In perhaps its most damning assessment, the Court of Appeal endorsed the High Court's characterization of the SPVs' operations as "a scheme akin to fraud."

The judges clarified that this strong language was not indicative of judicial bias but rather an accurate description of the financial arrangements under scrutiny.

The court also rejected arguments that the trial judge erred in applying the doctrine of tracing - a legal principle that establishes connections between misappropriated funds and current assets.

"The tracing in this instance was appropriately limited to preservation purposes rather than confiscation or disposal," the appellate judges explained.

The subsequent administrator's investigation revealed shocking deficiencies - the companies lacked credible funding models and showed no realistic prospects of rehabilitation.

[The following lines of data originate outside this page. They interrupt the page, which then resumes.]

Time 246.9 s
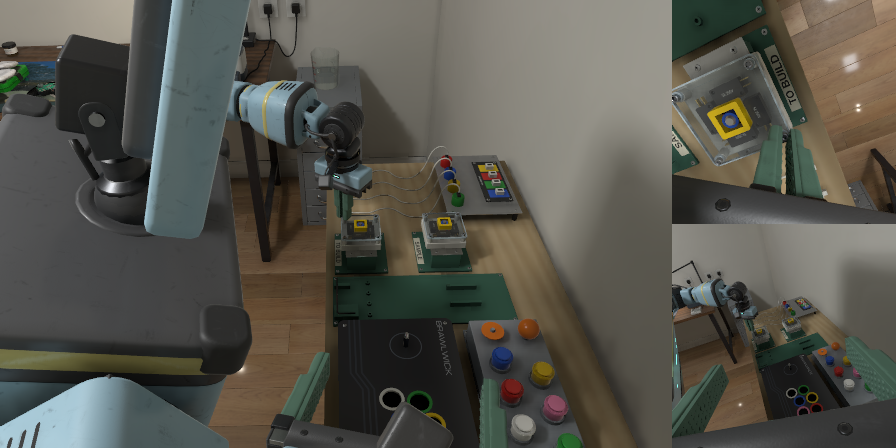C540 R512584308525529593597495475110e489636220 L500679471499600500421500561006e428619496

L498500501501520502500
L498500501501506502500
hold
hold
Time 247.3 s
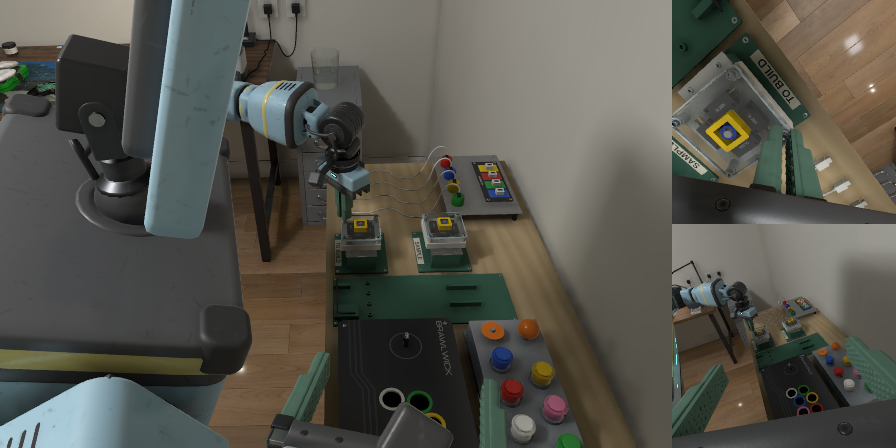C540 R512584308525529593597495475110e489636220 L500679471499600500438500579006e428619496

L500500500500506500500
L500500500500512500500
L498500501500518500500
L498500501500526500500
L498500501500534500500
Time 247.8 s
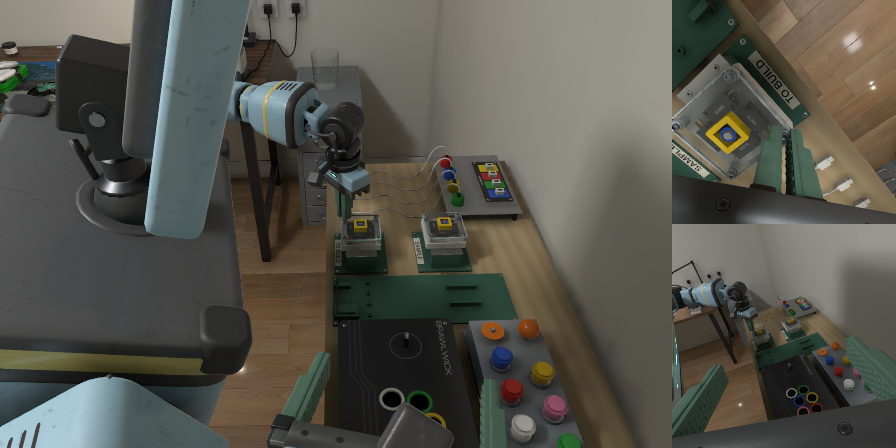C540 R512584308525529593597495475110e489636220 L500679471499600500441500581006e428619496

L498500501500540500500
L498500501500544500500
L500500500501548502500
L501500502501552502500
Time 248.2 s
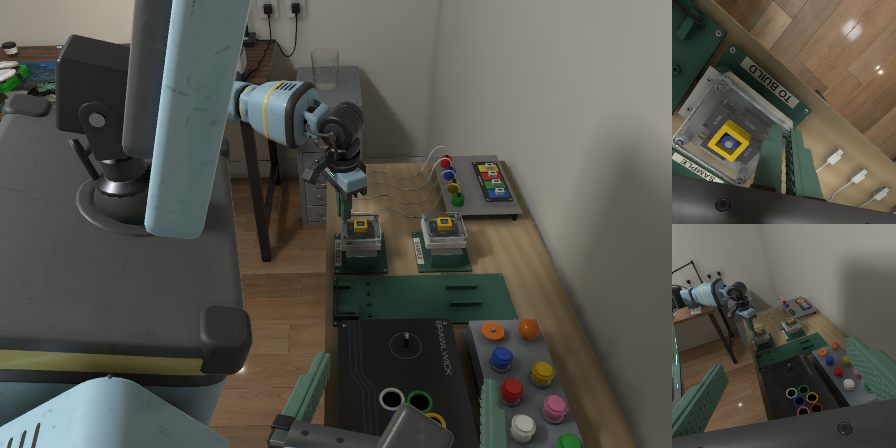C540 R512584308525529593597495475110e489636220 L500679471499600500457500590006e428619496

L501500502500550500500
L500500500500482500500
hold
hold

This led to the administrator's recommendation for orderly wind-down proceedings, including appointment of specialized financial managers.

When competing applications emerged in 2023 - one seeking extension of administration and another pushing for liquidation - the High Court decisively terminated the administration regime and placed the companies under the Official Receiver's control.

The appellate rulings mark the final legal chapter in a saga that began four years ago when the Capital Markets Authority first sounded alarm bells by declaring CHYS and CPN unregulated investment schemes.

In September of this year the High Court upheld the CMA's decision to limit investments by Cytonn-affiliated funds, dealing a blow to Mr Dande's attempt to overturn the regulator's restrictions.

The court dismissed Mr Dande's petition challenging CMA's June 2020 directive that capped investments by Cytonn Asset Managers and Cytonn High Yield Fund at 10 percent of their portfolio for Cytonn-related projects.

Founded in 2014 by Mr Dande and other partners, Cytonn became popular for offering a range of residential and mixed-use properties to retail and institutional investors in the real estate sector, structured solutions, private equity and advisory. It also established 17 SPVs for investment purposes.